Board Committees
DIRECTOR | POSITION | EXECUTIVE COMMITTEE | AUDIT COMMITTEE |
CORPORATE GOVERNANCE COMMITTEE |
BOARD RISK OVERSIGHT COMMITTEE |
RELATED PARTY TRANSACTION COMMITTEE |
---|---|---|---|---|---|---|
Lance Y. Gokongwei | Director | Member | ||||
Jericho P. Go | Director, President and CEO | Member | ||||
Kerwin Max S. Tan |
Director and Treasurer |
Member | Member | Member | Member | |
Artemio V. Panganiban | Independent Director | Chairman | Member | Member | Member | |
Wilfredo A. Paras | Independent Director | Member | Member | Chairman | Member | |
Cesar Luis F. Bate | Independent Director | Member | Chairman | Member | Chairman |
Note: Committee members approved during the Organizational Meeting of the Board of Directors of RL Commercial REIT, Inc. held on May 12, 2023.
The Board Risk Oversight Committee oversees the establishment of Enterprise Risk Management (ERM) framework that will effectively identify, monitor, assess and manage key business risks. The risk management framework shall guide the Board in identifying units/business lines and enterprise-level risk exposures, as well as the effectiveness of risk management strategies. The Committee shall be responsible for defining the Company’s level of risk tolerance and providing oversight over its risk management policies and procedures to anticipate, minimize, control or manage risks or possible threats to its operational and financial viability.
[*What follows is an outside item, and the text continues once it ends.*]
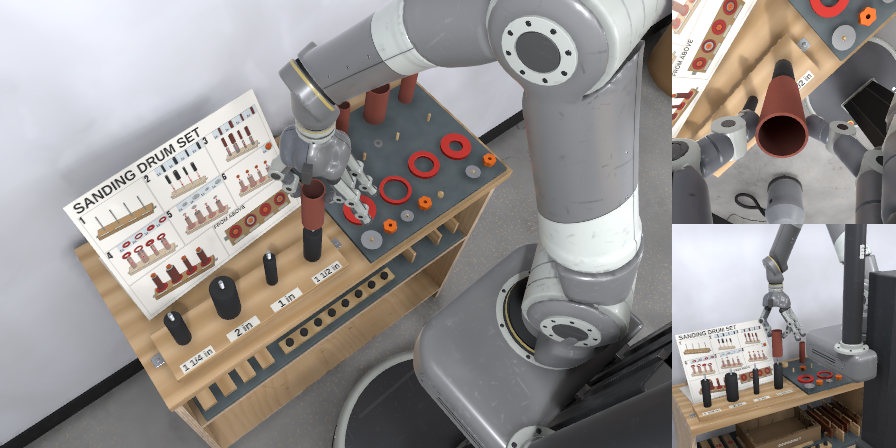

The Audit Committee provides oversight over the Company’s financial reporting, Internal Control System, Internal and External Audit processes, and monitor compliance with applicable laws and regulations. The Committee shall ensure that systems and processes are put in place to provide assurance in areas including reporting, monitoring compliance with laws, regulations and internal policies, efficiency and effectiveness of business operations, and proper safeguarding and use of the Corporation’s resources and assets.
The Corporate Governance Committee oversees the development and implementation of Corporate Governance principles and policies. The Corporate Governance Committee shall recommend a formal framework on the nomination, remuneration and evaluation of the performance of the Directors and key Management Officers to ensure that this framework is consistent with the Corporation’s culture, strategies and the business environment.
The Related Party Transaction (RPT) Committee ensures that there is a group-wide policy and system governing Material Related Party Transactions (MRPTs), particularly those that breach the materiality threshold. The policy shall include the appropriate review and approval of MRPTs, which guarantee fairness and transparency of the transactions.